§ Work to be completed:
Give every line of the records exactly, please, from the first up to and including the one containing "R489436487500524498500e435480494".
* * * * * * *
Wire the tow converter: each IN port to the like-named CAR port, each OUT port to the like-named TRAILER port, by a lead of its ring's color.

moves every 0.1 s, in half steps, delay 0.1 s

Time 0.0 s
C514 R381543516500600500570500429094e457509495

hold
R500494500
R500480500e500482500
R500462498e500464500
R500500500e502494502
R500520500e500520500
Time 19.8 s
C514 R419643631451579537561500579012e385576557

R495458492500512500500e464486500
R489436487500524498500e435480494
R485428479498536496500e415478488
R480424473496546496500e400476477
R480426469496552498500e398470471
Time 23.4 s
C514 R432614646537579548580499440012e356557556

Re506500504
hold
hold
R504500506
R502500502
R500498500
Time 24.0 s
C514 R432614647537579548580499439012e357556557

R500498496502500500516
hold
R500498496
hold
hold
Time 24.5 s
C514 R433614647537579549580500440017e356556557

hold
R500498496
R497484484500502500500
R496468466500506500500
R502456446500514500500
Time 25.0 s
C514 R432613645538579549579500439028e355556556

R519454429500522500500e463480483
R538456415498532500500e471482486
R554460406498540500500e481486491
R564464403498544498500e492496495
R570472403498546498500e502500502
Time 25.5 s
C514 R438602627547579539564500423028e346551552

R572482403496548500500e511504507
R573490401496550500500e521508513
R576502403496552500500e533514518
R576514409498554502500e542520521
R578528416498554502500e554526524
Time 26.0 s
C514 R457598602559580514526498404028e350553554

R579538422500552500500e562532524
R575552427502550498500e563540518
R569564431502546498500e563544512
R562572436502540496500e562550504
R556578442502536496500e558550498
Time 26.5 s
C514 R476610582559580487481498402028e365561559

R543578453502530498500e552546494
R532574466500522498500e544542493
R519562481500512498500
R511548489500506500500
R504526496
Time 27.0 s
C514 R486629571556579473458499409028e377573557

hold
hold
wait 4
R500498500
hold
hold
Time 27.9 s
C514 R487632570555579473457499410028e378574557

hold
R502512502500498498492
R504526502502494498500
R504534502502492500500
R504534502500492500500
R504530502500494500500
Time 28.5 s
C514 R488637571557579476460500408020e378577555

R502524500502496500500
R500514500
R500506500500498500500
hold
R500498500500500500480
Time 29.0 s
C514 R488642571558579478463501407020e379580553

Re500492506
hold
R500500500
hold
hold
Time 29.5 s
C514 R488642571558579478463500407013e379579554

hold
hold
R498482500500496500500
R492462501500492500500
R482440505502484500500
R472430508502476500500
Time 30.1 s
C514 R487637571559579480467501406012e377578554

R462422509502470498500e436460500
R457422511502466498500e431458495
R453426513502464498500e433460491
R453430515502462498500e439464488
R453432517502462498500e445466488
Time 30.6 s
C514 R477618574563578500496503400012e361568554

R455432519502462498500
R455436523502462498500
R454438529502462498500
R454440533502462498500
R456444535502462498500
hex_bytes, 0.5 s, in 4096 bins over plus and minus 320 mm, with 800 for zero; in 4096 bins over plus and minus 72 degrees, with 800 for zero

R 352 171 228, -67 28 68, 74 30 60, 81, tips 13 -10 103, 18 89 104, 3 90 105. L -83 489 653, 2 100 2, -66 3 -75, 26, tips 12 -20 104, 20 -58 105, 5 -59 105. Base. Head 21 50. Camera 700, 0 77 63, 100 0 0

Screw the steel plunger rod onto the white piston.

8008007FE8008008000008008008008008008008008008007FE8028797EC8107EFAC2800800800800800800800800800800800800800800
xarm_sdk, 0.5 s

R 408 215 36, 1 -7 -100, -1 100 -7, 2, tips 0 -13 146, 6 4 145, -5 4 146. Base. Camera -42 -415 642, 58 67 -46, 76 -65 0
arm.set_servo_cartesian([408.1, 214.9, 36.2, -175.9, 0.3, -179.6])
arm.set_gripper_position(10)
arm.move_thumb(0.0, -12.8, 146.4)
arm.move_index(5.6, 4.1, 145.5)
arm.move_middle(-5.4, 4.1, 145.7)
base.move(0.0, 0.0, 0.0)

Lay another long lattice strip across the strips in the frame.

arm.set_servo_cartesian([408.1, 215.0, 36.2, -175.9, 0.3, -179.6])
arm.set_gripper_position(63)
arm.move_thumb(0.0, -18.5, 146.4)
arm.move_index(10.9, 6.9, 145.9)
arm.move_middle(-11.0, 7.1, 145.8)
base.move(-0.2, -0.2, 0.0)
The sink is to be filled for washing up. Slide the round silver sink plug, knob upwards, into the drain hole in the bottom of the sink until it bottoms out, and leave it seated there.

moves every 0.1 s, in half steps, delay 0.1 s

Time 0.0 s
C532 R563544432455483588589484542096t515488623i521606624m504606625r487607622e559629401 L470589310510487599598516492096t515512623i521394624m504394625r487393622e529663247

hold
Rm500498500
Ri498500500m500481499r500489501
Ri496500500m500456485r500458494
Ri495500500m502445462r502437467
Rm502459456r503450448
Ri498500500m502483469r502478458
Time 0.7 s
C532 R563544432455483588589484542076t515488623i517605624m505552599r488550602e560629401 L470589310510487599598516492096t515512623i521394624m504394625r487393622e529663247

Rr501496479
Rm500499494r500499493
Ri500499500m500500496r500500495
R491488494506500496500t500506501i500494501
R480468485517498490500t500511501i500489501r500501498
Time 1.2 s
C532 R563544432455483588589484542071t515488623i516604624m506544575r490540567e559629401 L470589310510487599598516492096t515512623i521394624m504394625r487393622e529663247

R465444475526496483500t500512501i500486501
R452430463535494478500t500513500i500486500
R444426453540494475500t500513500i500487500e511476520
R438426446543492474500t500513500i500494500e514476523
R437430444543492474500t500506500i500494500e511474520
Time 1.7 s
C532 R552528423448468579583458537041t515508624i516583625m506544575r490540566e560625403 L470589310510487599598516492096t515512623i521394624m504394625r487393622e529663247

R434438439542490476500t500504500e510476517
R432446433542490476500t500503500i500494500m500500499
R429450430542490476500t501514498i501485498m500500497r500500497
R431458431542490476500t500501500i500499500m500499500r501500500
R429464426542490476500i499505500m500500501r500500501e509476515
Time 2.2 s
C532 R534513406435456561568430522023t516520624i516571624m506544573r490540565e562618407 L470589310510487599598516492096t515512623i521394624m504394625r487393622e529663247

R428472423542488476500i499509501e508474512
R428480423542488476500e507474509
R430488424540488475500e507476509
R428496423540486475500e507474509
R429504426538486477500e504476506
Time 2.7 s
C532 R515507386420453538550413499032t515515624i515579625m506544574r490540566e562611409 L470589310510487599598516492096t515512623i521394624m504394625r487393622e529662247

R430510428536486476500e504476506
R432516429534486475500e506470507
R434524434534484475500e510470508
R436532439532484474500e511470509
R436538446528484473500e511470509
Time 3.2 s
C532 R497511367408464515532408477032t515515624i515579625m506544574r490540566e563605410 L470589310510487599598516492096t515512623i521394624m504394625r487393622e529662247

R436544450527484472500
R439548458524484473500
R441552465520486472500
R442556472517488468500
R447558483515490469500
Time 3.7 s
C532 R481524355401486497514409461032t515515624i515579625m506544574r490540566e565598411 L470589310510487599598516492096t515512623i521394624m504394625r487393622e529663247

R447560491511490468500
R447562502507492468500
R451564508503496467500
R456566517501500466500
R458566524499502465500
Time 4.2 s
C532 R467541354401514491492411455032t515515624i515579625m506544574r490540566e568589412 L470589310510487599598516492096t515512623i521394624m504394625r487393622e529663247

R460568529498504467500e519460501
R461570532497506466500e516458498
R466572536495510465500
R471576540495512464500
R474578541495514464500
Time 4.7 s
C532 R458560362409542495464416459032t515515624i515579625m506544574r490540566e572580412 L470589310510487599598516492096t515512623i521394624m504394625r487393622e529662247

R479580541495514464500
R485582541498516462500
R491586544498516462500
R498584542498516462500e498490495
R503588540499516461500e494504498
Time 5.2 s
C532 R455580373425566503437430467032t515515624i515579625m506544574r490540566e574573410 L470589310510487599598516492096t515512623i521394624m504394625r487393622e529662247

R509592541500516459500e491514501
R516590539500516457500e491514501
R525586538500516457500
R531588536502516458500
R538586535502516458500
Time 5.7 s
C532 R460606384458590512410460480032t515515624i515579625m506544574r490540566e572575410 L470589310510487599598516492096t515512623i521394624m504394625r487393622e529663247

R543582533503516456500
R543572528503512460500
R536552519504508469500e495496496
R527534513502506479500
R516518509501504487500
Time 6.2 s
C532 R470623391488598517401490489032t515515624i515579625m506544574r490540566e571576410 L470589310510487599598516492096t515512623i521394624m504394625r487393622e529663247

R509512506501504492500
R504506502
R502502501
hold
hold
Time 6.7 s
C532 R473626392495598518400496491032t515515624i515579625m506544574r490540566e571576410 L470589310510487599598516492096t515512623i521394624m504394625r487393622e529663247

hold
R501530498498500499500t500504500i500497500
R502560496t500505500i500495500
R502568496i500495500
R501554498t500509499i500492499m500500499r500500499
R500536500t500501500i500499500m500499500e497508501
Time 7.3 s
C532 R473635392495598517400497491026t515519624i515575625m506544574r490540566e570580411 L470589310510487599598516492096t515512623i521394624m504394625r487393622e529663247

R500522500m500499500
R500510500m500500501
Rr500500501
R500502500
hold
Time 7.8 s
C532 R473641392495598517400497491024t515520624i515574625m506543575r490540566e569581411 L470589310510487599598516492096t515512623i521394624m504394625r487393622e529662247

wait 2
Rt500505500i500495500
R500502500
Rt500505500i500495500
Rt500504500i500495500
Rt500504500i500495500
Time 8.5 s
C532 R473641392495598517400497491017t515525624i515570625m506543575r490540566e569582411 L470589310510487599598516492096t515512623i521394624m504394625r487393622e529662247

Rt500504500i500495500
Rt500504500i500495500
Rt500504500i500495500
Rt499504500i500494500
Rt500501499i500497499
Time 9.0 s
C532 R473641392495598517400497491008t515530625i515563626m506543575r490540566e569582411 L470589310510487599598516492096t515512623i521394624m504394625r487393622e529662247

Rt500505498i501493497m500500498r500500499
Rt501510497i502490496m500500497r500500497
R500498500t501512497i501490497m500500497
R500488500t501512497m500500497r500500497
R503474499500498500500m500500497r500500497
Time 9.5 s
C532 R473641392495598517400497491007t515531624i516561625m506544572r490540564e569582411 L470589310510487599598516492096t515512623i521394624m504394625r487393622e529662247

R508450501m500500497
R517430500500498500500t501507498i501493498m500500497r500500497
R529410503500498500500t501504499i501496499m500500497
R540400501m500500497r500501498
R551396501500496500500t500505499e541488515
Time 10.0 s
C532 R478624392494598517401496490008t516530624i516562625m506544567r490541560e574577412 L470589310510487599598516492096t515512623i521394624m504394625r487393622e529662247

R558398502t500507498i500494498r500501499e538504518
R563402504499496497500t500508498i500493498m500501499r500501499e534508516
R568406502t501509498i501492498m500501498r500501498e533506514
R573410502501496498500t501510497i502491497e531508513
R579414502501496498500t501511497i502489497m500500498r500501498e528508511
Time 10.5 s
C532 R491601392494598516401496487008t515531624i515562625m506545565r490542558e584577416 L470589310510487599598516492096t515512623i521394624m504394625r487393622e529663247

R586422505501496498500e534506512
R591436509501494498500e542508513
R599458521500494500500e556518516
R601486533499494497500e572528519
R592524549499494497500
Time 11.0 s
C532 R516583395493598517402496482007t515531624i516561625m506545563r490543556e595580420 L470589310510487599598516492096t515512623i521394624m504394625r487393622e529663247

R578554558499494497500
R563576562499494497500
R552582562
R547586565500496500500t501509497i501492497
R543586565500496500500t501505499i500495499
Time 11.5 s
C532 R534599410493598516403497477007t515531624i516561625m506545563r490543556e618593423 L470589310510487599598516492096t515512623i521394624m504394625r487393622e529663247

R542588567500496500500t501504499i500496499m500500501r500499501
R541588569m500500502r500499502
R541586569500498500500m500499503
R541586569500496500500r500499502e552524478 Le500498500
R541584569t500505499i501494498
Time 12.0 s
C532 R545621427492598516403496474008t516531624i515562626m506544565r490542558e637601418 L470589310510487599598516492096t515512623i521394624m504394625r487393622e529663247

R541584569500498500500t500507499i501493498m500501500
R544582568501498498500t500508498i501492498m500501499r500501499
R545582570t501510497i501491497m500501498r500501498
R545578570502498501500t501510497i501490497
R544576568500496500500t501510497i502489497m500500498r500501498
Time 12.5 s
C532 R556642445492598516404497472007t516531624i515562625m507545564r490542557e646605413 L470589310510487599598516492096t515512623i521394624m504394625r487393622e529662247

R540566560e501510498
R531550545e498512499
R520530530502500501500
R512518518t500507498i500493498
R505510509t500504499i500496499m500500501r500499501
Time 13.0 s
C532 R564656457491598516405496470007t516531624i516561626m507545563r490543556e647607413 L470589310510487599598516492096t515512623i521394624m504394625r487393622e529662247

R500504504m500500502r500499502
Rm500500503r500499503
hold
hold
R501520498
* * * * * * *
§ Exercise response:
Wire the tow converter: each IN port to the like-named CAR port, each OUT port to the like-named TRAILER port, by a lead of its ring's color.

moves every 0.1 s, in half steps, delay 0.1 s

Time 0.0 s
C514 R381543516500600500570500429094e457509495

hold
R500494500
R500480500e500482500
R500462498e500464500
R500500500e502494502
R500520500e500520500
Time 19.8 s
C514 R419643631451579537561500579012e385576557

R495458492500512500500e464486500
R489436487500524498500e435480494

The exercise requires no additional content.